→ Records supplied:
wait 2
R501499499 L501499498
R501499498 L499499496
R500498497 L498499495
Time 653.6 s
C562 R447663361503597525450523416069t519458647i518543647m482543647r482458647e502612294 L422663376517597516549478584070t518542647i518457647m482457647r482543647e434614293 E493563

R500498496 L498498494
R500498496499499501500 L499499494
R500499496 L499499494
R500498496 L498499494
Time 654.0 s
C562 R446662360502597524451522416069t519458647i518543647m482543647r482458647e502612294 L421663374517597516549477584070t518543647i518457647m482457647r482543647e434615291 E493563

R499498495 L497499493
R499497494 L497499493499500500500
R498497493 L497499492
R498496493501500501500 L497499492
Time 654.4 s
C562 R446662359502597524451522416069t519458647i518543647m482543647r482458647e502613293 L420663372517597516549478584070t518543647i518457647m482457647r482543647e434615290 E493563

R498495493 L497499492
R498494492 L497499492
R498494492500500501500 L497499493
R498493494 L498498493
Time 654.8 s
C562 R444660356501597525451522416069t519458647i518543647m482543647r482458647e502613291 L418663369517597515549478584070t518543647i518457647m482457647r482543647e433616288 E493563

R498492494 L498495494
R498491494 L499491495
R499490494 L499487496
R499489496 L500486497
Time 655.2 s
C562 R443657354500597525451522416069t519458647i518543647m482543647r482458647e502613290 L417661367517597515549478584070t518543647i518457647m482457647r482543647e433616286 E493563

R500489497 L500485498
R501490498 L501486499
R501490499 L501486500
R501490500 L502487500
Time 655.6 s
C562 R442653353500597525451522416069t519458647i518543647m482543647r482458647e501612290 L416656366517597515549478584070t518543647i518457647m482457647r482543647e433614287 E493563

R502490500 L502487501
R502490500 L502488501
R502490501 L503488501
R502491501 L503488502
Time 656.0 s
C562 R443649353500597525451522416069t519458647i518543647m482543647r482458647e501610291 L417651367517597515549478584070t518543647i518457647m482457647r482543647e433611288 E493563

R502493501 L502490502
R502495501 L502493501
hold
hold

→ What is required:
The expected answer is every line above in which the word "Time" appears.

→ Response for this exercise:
Time 653.6 s
Time 654.0 s
Time 654.4 s
Time 654.8 s
Time 655.2 s
Time 655.6 s
Time 656.0 s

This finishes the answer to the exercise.